As agentic AI spreads, enterprise AI governance is becoming just as important as model performance. ServiceNow’s collaboration with NVIDIA illustrates how vendors are racing to add enterprise AI guardrails and workflow automation control layers. Project Arc, a desktop-based autonomous agent, operates inside a governed runtime secured by NVIDIA OpenShell, which sandboxes activity and enforces policy-based management. ServiceNow’s AI Control Tower provides central oversight, logging files accessed, commands executed and APIs called, extending visibility across desktops and into data center AI infrastructure. This approach acknowledges that buying an agent is only half the battle; organizations must also see and constrain what it is doing in real time. By integrating with configuration management databases and operational histories, platforms aim to create auditable, policy-driven environments where autonomous agents can act safely at scale, without sacrificing speed to value.

Why Most Enterprises Aren't Ready for Agentic AI—and How to Close the Gap

Control Towers, Not Chaos: How Leaders Are Scaling Responsibly

Leading enterprises are responding to the governance challenge by building control towers that unify oversight across finance, HR, legal, procurement and technology workflows. FedEx, for instance, is leveraging ServiceNow to create a digital backbone that orchestrates millions of workflows spanning hire-to-retire, service-to-pay and ship-to-collect processes. By layering an AI Control Tower on top, the company aims to ensure its agentic AI implementations remain responsible, secure and trustworthy, even as they scale to support complex global operations and supply chains. This model reflects a broader shift away from scattered, department-level automation toward interconnected enterprise AI governance. Instead of letting agents proliferate in silos, organizations centralize monitoring, policy enforcement and exception handling. The result is a more controlled path to productivity gains: enterprises can move faster while still meeting risk, compliance and reliability expectations.

Why Most Enterprises Aren't Ready for Agentic AI—and How to Close the Gap

Closing the Readiness Gap: Governance, Simplification and Visibility

The gap between AI implementation readiness and technology maturity stems less from algorithms and more from organizational design.

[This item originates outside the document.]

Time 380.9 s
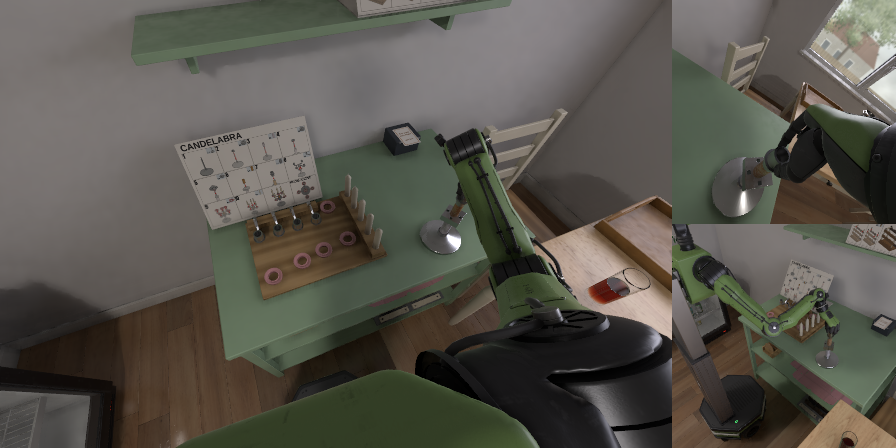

Experiences from large enterprises show that simplification—such as driving platforms closer to out-of-the-box configurations and reducing technical debt—dramatically improves upgrade velocity and makes new AI features easier to consume. In parallel, enterprises must invest in enterprise AI governance frameworks, including sandboxed runtimes, policy engines and AI control towers that provide end-to-end visibility into agent behavior. Monitoring tools should track not only outcomes but also the paths agents take across systems, enabling rapid rollback and continuous improvement. Finally, workflows and customer journeys must be redesigned with agents in mind, ensuring they can act across systems through well-governed APIs. Enterprises that tackle these governance, control and architectural issues now will be best positioned to turn agentic AI from a risky experiment into a durable competitive advantage.